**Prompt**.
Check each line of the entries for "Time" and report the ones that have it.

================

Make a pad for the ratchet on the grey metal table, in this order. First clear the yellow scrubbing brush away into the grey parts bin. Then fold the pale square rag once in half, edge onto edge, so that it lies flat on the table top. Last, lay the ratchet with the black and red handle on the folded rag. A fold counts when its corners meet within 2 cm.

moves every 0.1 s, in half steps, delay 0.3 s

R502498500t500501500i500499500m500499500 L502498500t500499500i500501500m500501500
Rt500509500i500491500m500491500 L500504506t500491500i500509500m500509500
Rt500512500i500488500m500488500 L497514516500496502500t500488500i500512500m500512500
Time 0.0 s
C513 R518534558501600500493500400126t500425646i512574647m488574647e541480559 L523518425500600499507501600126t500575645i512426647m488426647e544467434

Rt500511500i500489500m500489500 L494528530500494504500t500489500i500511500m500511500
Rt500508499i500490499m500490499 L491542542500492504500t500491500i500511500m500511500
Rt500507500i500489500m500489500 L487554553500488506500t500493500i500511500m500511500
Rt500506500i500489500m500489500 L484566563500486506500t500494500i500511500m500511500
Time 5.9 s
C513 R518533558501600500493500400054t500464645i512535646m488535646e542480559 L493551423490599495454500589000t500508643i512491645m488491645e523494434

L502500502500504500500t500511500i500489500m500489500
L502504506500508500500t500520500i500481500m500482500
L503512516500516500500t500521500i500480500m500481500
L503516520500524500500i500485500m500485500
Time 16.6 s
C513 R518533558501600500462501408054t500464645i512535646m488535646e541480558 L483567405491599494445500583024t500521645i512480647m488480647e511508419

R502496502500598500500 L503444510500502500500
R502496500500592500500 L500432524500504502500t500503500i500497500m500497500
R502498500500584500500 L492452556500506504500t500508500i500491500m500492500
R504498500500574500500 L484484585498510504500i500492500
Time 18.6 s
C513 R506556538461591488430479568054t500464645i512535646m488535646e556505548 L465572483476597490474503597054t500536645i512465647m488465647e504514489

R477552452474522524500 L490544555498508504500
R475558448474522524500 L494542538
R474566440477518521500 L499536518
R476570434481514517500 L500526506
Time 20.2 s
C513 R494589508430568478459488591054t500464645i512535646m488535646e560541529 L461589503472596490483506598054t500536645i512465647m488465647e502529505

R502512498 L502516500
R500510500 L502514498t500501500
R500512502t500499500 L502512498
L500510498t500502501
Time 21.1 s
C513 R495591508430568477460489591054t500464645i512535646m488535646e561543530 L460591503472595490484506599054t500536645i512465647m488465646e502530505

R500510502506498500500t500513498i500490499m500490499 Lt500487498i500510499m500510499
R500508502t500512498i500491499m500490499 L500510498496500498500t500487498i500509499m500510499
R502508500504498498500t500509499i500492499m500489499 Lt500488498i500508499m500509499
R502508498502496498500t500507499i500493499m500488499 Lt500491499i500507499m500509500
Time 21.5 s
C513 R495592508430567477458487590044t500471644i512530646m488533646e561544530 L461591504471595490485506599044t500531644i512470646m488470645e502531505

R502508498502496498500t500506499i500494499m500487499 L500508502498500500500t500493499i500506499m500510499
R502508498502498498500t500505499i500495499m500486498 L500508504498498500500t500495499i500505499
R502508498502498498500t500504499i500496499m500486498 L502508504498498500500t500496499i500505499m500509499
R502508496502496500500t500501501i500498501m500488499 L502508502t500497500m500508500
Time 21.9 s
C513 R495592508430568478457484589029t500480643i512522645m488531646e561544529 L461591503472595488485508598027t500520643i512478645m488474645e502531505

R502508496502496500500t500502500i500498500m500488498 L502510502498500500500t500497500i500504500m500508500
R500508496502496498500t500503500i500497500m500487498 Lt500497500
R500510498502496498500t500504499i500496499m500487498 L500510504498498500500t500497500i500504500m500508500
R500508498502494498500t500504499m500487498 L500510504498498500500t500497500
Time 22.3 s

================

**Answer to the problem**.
Time 0.0 s
Time 5.9 s
Time 16.6 s
Time 18.6 s
Time 20.2 s
Time 21.1 s
Time 21.5 s
Time 21.9 s
Time 22.3 s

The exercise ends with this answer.